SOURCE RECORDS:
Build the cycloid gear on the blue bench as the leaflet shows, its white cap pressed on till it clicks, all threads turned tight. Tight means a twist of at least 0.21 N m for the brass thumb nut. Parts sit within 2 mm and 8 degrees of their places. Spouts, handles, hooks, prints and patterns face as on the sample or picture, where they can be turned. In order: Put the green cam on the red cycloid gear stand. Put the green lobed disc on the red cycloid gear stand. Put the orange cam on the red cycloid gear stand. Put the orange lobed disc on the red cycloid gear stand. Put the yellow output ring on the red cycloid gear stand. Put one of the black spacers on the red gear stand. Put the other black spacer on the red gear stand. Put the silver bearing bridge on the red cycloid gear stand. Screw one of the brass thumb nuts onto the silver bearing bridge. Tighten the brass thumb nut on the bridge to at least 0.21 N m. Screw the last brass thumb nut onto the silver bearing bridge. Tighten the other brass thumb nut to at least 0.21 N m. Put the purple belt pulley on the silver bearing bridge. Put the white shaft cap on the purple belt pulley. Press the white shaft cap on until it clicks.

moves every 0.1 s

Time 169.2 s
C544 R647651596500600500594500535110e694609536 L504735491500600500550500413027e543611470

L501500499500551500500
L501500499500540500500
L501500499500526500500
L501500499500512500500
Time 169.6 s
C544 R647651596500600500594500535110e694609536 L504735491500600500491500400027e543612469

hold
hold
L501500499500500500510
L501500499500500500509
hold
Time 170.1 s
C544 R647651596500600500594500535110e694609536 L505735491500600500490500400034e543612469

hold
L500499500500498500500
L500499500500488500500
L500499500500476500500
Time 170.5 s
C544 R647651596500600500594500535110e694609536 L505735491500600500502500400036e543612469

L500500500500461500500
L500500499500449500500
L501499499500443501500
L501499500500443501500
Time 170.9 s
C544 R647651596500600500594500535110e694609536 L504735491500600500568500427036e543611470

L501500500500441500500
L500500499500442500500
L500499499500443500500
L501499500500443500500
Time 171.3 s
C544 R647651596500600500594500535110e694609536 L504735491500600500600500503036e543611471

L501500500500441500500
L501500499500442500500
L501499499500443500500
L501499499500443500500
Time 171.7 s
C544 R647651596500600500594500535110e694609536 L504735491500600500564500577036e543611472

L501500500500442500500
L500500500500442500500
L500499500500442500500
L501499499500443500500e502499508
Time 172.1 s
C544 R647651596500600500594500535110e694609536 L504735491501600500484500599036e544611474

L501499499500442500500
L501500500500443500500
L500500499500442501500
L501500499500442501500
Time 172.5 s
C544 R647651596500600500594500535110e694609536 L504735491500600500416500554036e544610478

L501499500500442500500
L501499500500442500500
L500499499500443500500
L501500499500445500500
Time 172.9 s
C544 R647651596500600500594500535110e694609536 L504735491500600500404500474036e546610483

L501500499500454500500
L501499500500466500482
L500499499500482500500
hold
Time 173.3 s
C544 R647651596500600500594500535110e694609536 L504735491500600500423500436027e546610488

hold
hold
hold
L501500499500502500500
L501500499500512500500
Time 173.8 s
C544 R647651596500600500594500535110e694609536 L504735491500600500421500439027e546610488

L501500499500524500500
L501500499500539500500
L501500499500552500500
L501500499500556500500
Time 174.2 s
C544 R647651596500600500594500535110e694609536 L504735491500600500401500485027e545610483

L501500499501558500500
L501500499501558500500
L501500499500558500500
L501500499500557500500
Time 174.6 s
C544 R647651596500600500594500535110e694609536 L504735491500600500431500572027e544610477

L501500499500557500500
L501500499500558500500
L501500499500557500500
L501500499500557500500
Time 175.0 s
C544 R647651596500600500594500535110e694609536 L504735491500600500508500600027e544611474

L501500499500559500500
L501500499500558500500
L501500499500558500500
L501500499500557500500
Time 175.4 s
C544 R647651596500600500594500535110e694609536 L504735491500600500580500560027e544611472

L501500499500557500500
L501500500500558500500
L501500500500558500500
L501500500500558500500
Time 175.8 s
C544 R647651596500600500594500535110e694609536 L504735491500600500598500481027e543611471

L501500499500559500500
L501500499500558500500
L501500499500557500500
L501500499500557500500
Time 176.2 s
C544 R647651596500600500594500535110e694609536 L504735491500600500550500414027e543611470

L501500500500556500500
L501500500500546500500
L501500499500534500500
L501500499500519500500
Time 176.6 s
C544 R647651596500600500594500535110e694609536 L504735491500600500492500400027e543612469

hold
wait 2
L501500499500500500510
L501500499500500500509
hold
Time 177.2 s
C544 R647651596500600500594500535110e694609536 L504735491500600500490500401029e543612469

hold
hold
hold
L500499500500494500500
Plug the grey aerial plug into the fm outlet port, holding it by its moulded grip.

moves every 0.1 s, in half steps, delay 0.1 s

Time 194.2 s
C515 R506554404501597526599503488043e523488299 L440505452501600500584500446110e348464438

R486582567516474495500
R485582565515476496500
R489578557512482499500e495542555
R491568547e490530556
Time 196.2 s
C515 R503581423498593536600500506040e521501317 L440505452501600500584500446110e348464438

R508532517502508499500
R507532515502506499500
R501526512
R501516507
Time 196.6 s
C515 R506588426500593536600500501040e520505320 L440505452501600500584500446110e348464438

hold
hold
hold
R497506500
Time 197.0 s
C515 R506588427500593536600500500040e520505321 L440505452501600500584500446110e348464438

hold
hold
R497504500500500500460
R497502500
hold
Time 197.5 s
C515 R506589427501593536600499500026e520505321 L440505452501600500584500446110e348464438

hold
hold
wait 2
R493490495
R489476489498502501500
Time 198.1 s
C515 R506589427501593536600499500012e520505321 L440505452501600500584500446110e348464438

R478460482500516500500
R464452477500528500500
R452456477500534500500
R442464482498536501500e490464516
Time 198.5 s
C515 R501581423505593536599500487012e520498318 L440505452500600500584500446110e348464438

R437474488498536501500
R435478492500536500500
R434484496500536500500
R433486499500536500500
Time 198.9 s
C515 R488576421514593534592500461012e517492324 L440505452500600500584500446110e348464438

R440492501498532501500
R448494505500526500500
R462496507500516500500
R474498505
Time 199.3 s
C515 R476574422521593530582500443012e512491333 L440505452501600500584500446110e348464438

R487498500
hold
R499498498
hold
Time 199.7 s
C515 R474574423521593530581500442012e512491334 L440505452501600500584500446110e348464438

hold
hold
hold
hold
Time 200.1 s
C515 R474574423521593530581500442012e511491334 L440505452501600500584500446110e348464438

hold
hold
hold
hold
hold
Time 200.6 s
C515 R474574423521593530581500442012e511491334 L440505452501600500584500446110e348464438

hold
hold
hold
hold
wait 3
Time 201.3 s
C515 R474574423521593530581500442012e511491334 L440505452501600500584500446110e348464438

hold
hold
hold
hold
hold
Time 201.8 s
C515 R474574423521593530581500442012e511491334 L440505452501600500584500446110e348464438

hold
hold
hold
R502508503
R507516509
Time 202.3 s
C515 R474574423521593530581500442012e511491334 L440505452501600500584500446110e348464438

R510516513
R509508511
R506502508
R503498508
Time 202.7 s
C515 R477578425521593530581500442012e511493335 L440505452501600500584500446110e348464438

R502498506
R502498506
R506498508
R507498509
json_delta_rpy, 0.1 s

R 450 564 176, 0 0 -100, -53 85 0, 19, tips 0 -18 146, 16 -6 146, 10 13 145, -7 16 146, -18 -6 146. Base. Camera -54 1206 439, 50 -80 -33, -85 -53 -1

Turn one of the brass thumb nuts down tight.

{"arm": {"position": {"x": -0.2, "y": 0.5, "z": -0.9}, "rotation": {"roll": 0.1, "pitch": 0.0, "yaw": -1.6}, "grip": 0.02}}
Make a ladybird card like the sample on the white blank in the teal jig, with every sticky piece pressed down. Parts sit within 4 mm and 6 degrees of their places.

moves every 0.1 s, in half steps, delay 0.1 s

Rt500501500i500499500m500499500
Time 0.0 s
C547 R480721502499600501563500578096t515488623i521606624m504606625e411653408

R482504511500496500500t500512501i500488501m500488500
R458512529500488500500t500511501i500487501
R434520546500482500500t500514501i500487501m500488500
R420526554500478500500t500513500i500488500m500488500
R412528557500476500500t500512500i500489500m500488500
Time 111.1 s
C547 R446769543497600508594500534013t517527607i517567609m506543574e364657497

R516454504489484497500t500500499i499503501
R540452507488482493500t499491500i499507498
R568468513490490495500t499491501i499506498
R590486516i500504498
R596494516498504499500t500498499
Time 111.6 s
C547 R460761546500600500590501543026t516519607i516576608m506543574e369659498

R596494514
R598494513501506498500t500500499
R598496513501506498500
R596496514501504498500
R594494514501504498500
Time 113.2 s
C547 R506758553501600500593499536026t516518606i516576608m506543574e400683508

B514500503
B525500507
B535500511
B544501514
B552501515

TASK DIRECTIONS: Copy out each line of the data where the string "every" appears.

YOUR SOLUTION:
moves every 0.1 s
moves every 0.1 s, in half steps, delay 0.1 s
Make a ladybird card like the sample on the white blank in the teal jig, with every sticky piece pressed down. Parts sit within 4 mm and 6 degrees of their places.
moves every 0.1 s, in half steps, delay 0.1 s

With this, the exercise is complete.